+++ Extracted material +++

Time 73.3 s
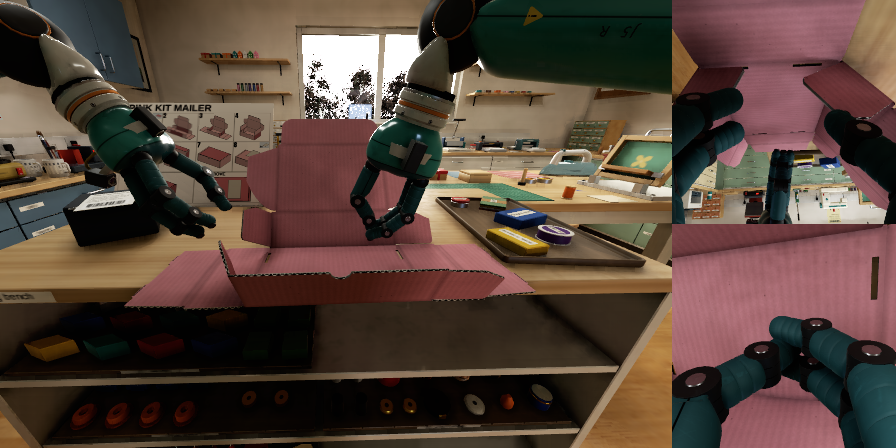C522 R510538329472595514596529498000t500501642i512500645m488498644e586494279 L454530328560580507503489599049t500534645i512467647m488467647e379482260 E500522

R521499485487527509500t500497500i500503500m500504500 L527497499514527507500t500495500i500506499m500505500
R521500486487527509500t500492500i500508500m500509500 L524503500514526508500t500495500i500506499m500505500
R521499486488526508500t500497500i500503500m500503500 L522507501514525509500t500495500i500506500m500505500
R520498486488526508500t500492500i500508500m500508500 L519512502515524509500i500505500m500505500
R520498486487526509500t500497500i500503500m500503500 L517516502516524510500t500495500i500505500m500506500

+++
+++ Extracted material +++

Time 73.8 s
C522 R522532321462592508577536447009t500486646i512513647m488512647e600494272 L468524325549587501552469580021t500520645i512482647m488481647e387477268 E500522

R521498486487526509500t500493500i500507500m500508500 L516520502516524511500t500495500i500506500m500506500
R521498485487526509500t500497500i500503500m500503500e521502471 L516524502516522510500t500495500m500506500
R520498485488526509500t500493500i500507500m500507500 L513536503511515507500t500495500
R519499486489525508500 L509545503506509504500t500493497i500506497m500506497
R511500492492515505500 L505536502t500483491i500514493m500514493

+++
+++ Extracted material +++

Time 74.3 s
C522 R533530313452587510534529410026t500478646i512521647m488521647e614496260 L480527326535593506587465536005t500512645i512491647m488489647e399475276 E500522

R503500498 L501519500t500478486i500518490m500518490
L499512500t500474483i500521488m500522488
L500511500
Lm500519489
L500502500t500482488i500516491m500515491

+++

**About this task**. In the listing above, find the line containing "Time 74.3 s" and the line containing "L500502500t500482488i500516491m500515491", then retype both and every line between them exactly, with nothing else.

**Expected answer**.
Time 74.3 s
C522 R533530313452587510534529410026t500478646i512521647m488521647e614496260 L480527326535593506587465536005t500512645i512491647m488489647e399475276 E500522

R503500498 L501519500t500478486i500518490m500518490
L499512500t500474483i500521488m500522488
L500511500
Lm500519489
L500502500t500482488i500516491m500515491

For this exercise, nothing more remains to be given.